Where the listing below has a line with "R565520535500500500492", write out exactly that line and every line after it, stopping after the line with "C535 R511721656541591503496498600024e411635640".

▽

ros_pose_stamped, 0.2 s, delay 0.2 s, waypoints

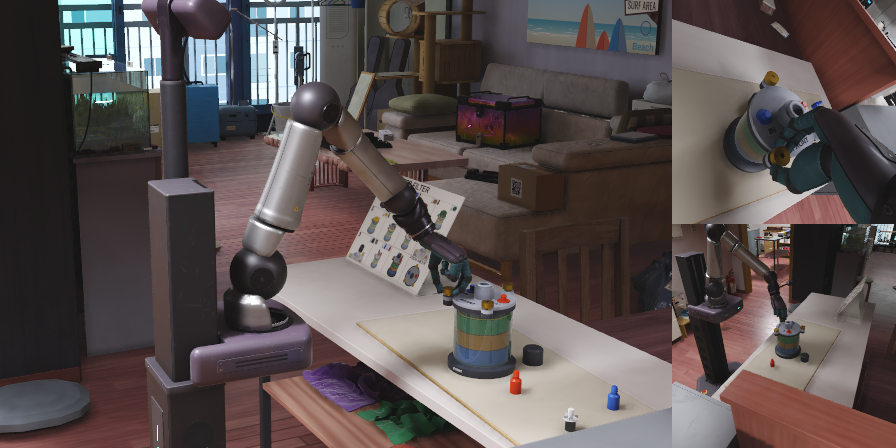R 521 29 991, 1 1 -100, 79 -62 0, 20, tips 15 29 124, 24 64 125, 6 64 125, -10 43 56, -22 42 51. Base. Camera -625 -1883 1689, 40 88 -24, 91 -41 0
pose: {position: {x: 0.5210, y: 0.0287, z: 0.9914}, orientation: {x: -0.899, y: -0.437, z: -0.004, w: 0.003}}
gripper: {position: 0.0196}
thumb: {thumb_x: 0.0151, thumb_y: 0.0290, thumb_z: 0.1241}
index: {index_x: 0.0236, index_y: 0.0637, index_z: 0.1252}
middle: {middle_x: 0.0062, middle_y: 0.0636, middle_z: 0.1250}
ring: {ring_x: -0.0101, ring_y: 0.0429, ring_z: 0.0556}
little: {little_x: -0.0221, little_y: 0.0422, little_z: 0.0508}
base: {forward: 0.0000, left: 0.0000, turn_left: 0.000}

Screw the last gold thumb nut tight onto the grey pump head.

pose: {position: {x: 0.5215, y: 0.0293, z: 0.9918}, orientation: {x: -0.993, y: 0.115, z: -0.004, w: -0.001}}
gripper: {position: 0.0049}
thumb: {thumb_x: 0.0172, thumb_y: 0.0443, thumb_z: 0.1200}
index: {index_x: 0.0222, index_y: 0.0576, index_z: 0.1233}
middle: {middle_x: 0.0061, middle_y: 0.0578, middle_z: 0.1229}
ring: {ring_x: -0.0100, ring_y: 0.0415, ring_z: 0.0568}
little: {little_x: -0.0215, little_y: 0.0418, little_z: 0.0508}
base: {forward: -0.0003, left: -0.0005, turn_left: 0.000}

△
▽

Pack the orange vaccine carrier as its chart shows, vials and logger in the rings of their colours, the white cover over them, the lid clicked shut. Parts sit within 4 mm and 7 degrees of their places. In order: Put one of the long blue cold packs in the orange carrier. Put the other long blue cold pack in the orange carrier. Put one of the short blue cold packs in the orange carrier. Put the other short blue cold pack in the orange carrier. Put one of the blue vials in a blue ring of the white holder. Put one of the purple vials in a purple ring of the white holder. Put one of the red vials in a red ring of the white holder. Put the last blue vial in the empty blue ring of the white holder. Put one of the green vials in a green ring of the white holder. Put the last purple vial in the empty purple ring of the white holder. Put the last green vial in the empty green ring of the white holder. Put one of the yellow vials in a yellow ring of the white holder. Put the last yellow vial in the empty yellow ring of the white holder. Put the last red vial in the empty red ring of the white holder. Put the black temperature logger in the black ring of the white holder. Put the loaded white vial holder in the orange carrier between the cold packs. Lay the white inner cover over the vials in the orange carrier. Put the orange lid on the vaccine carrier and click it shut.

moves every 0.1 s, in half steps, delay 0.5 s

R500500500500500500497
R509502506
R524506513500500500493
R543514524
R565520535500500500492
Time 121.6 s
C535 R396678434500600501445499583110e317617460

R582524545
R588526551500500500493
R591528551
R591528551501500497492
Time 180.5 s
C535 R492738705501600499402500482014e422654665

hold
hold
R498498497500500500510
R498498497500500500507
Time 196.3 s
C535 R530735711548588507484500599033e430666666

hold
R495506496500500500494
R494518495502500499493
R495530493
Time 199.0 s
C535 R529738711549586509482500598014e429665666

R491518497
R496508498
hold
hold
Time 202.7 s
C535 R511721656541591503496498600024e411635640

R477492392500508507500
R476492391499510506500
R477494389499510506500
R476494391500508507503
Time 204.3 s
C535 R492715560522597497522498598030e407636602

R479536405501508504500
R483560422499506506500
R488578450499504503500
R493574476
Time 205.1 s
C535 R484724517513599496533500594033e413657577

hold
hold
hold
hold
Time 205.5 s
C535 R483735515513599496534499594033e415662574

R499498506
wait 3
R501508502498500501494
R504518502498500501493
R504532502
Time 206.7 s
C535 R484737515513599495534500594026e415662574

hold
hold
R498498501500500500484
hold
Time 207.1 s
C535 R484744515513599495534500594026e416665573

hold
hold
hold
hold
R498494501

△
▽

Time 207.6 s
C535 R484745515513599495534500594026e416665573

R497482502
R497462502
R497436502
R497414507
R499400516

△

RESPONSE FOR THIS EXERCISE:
R565520535500500500492
Time 121.6 s
C535 R396678434500600501445499583110e317617460

R582524545
R588526551500500500493
R591528551
R591528551501500497492
Time 180.5 s
C535 R492738705501600499402500482014e422654665

hold
hold
R498498497500500500510
R498498497500500500507
Time 196.3 s
C535 R530735711548588507484500599033e430666666

hold
R495506496500500500494
R494518495502500499493
R495530493
Time 199.0 s
C535 R529738711549586509482500598014e429665666

R491518497
R496508498
hold
hold
Time 202.7 s
C535 R511721656541591503496498600024e411635640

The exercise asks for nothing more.